Suku Moriori merupakan penduduk asli (native/indigenous) dari Pulau Chatham (Rekohu dalam bahasa Moriori, Wharekauri dalam bahasa Maori) dan Pulau Pitt (Rangihaute), yang terletak sekitar 700 kilometer sebelah tenggara kota Wellington, Selandia Baru, di Lautan Pasifik. Masyarakat suku ini hidup dalam adat yang menghindari peperangan dan perlawanan, yang membuat suku Taranaki Maori dapat dengan mudah menginvasi pulau Chatam dan nyaris melenyapkan suku tersebut.
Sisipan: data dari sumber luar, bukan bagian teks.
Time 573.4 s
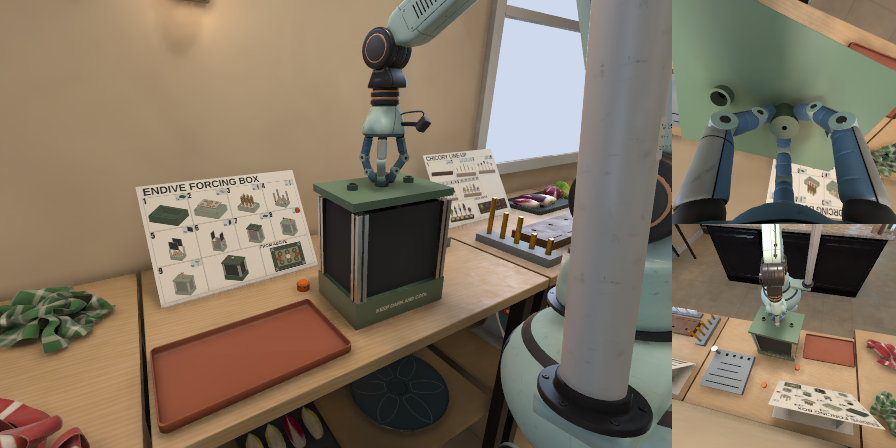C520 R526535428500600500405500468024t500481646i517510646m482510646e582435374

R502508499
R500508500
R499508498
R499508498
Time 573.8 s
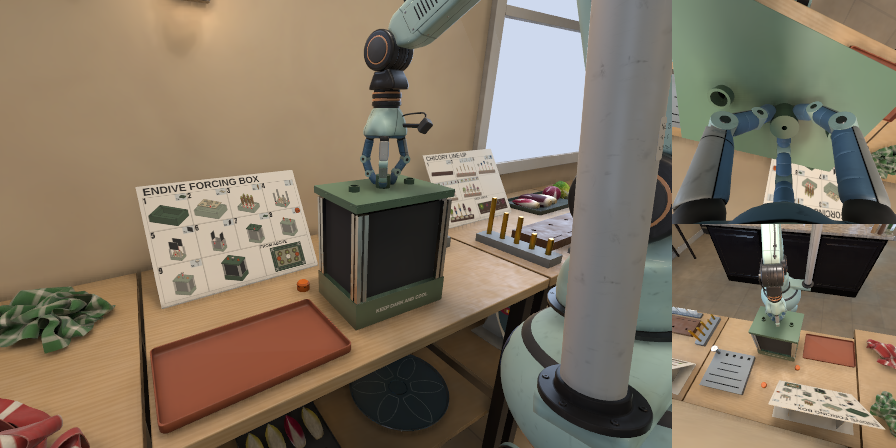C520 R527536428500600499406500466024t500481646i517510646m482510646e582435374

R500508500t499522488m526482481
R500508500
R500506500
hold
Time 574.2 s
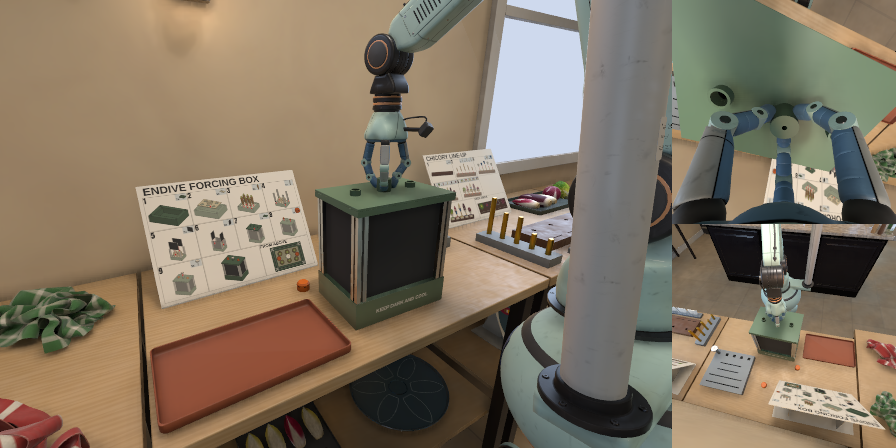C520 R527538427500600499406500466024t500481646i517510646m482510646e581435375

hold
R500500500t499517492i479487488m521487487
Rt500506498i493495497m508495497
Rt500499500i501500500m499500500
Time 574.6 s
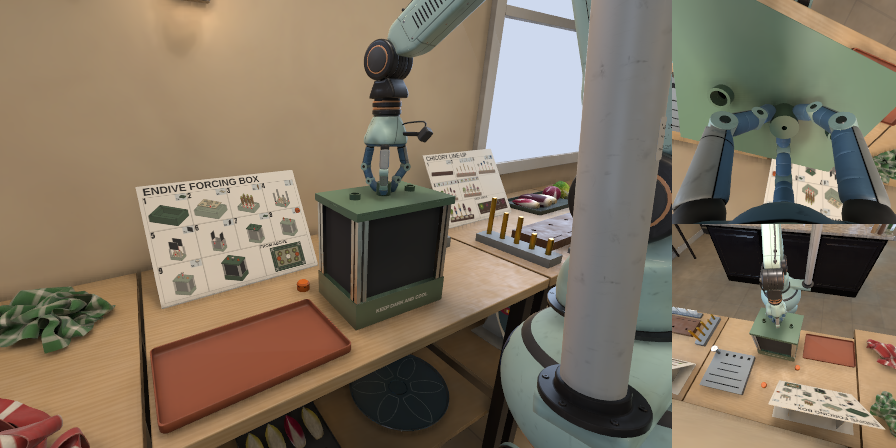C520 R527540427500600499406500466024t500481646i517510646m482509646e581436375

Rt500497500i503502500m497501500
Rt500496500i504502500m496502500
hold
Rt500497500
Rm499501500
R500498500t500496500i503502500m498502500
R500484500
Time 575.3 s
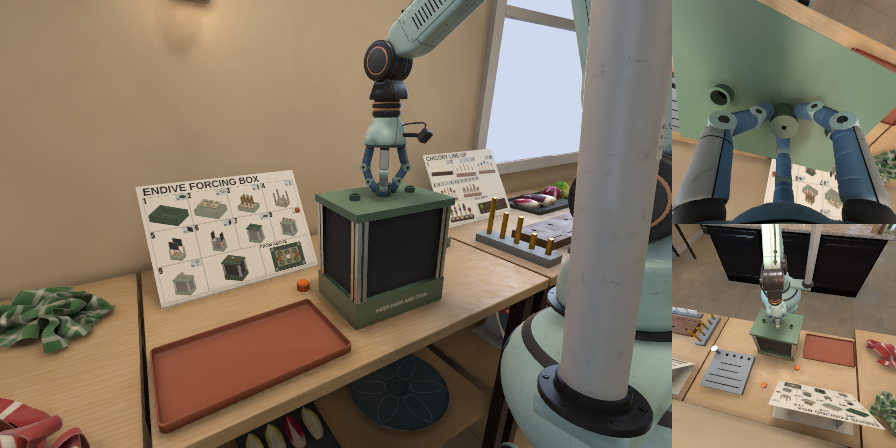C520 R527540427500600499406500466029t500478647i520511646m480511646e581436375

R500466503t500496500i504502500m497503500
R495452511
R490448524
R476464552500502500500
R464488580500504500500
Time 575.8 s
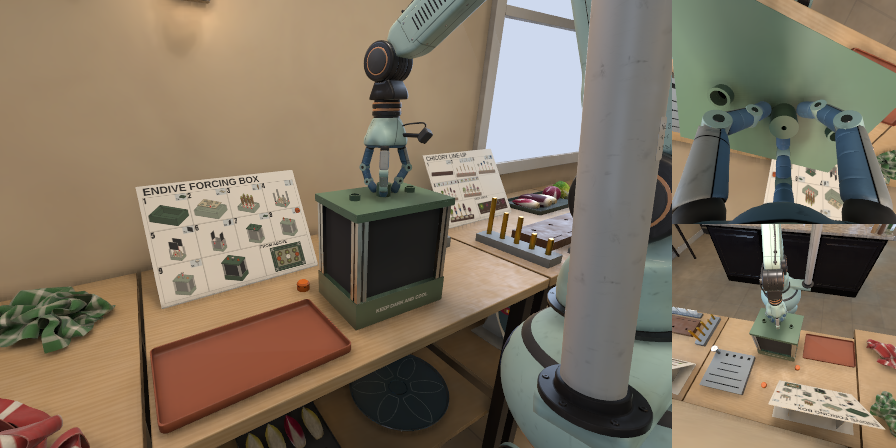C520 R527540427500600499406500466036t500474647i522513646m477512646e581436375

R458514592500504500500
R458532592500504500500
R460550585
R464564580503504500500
Nenek Moyang dan Asal Usul
Dalam silsilah Moriori, nenek moyang mereka termasuk dalam suku Wheteina dan suku Rauru dari Hawaiki, yang datang ke Rekohu dengan perahu kano. Mereka bercampur dengan orang-orang yang lebih dahulu datang ke Rekohu. Orang-orang ini merupakan suku Hamata, yang diturunkan melalui nenek moyang mereka, yaitu Rongomaiwhenua,
Hingga awal abad ke-20, secara umum diyakini bahwa suku Moriori adalah penduduk Selandia Baru pra-Maori, secara bahasa mereka dan genetik mereka berbeda dari suku Maori, diperkirakan berasal dari suku Melanesia. Cerita ini, kemudian berkembang menjadi hipotesis "Great Fleet" yang dikemukakan oleh Stephenson Percy Smith, yang dikenal luas selama awal abad ke-20.

Budaya
Suku Moriori secara budaya merupakan suku Polinesia. Mereka mengembangkan budaya Moriori yang berbeda dikarenakan mereka menyesuaikan dengan keadaan lingkungannya. Meskipun terdapat perkiraan bahwa suku-suku Polinesia datang ke pulau ini langsung dari pulau-pulau tropis di Timur Pasifik, atau mereka memang berasal dari Melanesia, penelitian terbaru mengindikasikan bahwa mereka merupakan suku Maori yang bermigrasi meninggalkan Selandia Baru menuju pulau tersebut sekitar tahun 1500 Masehi.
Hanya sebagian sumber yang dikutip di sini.